Это только на первый взгляд – аборигены объевропеенные, а на деле – за ними пастбища, пахотные земли и военная сила, не слишком шуточная по здешним диковатым местам. Политика здесь не проще, чем на Кавказе, а гриква и бастеры – вполне себе козырные карты в здешних раскладах.
Папаша, взобравшись на повозку, толкнул речь, надрывая глотку на все полторы сотни собравшихся, натягивая жилы на тощей шее и багровея лицом.
– … вот герои… – слова его время от времени пропадали для меня, и попытавшись протереть уши пальцем, я уставился на подсохшую кровь, осыпающуюся чешуйками.
«– Перепонки»
… знать бы ещё, што это, и насколько опасно…
– … подобно Иуде Маккавею[i], собрал всех ревнителей Бога… – голосина у папаши знатный, ну да здесь такое нормально.
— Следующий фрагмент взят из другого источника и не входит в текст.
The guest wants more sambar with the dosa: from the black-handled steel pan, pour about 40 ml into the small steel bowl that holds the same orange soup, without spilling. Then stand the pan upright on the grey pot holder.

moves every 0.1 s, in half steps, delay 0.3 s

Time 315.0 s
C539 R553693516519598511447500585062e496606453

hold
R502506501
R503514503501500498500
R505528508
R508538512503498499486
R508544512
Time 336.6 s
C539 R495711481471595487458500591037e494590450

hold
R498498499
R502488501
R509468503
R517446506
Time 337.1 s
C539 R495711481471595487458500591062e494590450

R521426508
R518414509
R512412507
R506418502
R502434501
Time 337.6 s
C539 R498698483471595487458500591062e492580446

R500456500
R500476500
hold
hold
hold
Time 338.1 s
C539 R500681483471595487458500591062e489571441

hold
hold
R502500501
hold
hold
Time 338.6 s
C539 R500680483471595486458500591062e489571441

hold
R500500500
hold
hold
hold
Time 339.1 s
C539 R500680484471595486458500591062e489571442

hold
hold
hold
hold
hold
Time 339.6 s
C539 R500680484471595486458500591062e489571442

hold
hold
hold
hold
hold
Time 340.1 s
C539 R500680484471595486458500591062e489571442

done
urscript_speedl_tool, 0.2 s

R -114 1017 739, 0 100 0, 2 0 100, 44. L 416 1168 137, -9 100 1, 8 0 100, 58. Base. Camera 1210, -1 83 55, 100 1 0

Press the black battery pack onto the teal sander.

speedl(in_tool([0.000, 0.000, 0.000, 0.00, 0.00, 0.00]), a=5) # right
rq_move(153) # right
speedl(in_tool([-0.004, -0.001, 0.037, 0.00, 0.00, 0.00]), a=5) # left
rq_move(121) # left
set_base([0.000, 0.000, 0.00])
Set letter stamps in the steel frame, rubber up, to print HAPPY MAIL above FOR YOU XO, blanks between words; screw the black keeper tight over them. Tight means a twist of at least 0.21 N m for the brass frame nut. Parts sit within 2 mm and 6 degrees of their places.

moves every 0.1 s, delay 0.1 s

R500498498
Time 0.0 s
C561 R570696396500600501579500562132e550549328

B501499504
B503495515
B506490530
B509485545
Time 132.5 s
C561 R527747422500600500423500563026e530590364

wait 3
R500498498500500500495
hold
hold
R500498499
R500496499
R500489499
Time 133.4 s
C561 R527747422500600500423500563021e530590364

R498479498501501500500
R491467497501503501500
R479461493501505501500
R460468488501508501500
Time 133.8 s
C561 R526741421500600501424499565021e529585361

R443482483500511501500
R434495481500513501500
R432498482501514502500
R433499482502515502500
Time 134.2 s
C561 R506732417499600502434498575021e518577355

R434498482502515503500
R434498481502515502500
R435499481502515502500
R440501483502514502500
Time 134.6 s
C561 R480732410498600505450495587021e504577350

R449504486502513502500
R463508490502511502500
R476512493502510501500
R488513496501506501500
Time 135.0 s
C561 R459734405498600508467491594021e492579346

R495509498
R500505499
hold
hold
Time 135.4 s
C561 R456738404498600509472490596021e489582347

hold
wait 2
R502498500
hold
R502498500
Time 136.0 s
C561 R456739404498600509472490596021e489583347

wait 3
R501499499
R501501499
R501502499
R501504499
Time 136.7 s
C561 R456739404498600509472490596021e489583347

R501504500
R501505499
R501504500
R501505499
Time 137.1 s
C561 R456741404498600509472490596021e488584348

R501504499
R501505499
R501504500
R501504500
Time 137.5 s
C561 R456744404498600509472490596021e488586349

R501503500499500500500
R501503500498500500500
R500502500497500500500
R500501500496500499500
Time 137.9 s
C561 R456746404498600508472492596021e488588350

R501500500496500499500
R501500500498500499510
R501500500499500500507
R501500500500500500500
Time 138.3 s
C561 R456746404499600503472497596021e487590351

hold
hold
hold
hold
Окаём! Доорёшься пока до напарника, да через стадо голов сотни этак в полторы, то-то глотка лужёная станет!
Слух снова пропал, но взгляды у собравшихся в нашу сторону самые благожелательные и уважительные, так што сделал на всякий случай вид бравый и скромный, как и положено хвалимому. Судя по пунцовеющему Саньке и гордому нами Мишке, вроде как и да, хвалят.
Мы вроде как и со всеми, но чуть с краешку, не ввинчиваясь в толпу чужих для нас людей, едко пахнущих потом и болезнями.
Затем пели псалмы, и Мишка со всей серьёзностью, а мы с Чижиком и не так, штобы очень, но показываем как да. После псалмов на повозку влез Корнелиус, закатив проповедь, и судя по взглядам буров – зашло, да ещё как!
Закончилась проповедь, и сразу буднично всё, деловито. Бабы взялись кашеварить из найденных припасов, наводить какие-то жидкие болтушки. Мужики, знамо дело, за оружие да за инструменты, ну и так – любопытствовать.